This month, DC Comics is publishing 52 first issues in an effort to pull in new readers. (You can find my other reviews here and here.) The third week of their New 52 initiative—which came out last Wednesday—features some decent work with the company’s most iconic characters, some mediocre stuff, and some awfully sexist dreck. Find a big, nerdy roundup review of all twelve comics after the jump.
- This is like the textbook definition of "sexy," right?
Birds of Prey, the female cloak-and-daggery supergroup written by pulpy mystery novelist Duane Swierczynski, isn’t especially sexist, but it is a bad comic, full of cliches, awkward transitions, and vapid characterization. Compared with the earlier Birds series, this feels like a dud. Captain Atom, which reimagines the title character as a more Dr. Manhattanish figure, is bland, talky, and dull. And Legion of Superheroes is a total fucking mess. As I said last week, I’m a big Legion fan, and I still can’t fucking figure out what’s going on here or why I should care. The art, too, is notably bad: The last page features what I think is supposed to be a shocking panel that raises the stakes for the heroes, but the reveal is instead tucked away in what is perhaps the most undramatic action panel I’ve seen out of all DC’s first issues so far. This is like a rock song played by a tone-deaf kazoo player. What a mess.

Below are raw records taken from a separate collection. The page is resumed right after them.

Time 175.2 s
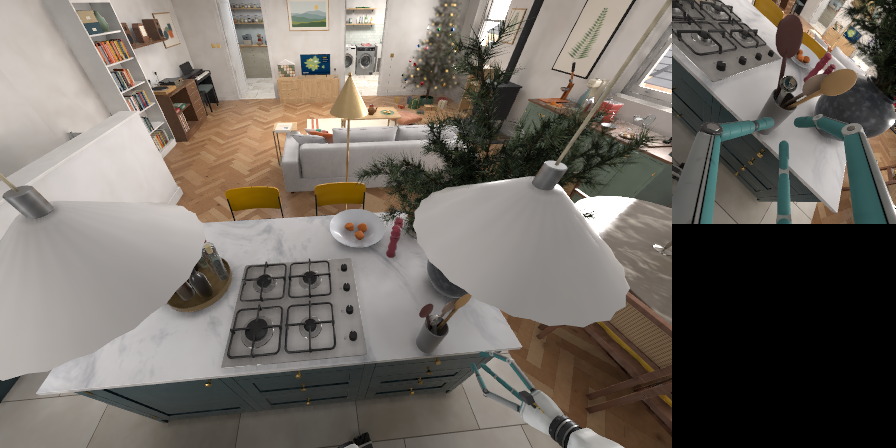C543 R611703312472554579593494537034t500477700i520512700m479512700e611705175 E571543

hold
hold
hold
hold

This brings us, then, to the inoffensive middle ground. Supergirl is as forgettable a comic as you can slap together. Nothing really happens—Supergirl comes to on Earth for the very first time with a bad case of amnesia. The last page sets up a big fight with Superman to come (it feels as though half of DC’s 52 first issues end with the threat of a fight with Superman) and there’s no indication why anyone should care. DC Universe Presents Deadman tries to reimagine the title character as a kind of Quantum Leap-style do-gooder, hopping from body to body and resolving spiritual crises in random people. The writing isn’t so bad—it’s a little heavy-handed, but I’ve read much worse in a superhero comic—but the bland artwork and the pedestrian way Deadman’s origin is presented make the whole package feel like a flop. Neal Adams’s weird, wonderful work on Deadman raises the bar to levels that Paul Jenkins and Bernard Chang simply cannot hope to reach. Nightwing is all right. Kyle Higgins explains pretty well that we’re reading the story of Batman’s first sidekick, all grown up, but he doesn’t explain what makes Nightwing more than just a, well, kid sidekick all grown up. Reading Nightwing doesn’t make you want to die, but it doesn’t especially make you want to read the next issue, either.
Blue Beetle is a reboot of DC’s New Mexico-based Spider-Man riff. It’s solid comics, with Tony Bedard’s script tugging us along in a cheerful enough way, establishing the character's origin, and introducing a couple of credible threats by the end of the issue. (I’m a sucker for the Brotherhood of Evil.) Ig Guara’s art is good stuff—he’s got a future in superhero comics for sure. It’s a fun introduction to a young character who stands to be DC’s biggest breakout hit in at least a decade. This comic is everything that Static Shock wasn’t—fun superhero comics starring an interesting young protagonist.
But the best two DC Comics to come out this week are Scott Snyder’s Batman and Brian Azzarello’s Wonder Woman. Snyder’s is the more traditional take on the character—this is your basic Batman story, with a breakout at Arkham Asylum (again?), a comprehensive look at the supporting cast, including a female reporter named Vicki Vale, and a few nods to technological advances adding to Batman’s crime fighting skill set. Greg Capullo’s art is, while slightly inconsistent, a dramatic and atmospheric addition to the script. It’s a good, solid Batman comic book that will keep your interest and leave you feeling that you got your three dollars’ worth of entertainment.
Wonder Woman feels like one of those late-80s DC Comics just before the Vertigo-mature readers divide that teeters on the edge between superhero fantasy and dark-edged horror. Wonder Woman, here drawn with an appealing exoticism and imposing stature by Cliff Chiang, seems to be the only defense humanity has from weird, fickle gods who like to mess in their affairs. Wonder Woman is one of those characters who needs a solid mission statement, and Azzarello seems to understand that by making her the line between reality and weird mythology. This is something that Superman can’t do, and if Azzarello can keep the dark horror vibe running, this relaunch could wind up being one of the most memorable takes on the character. His Wonder Woman almost makes up for the truly wretched depictions of women in Red Hood and Catwoman. Almost.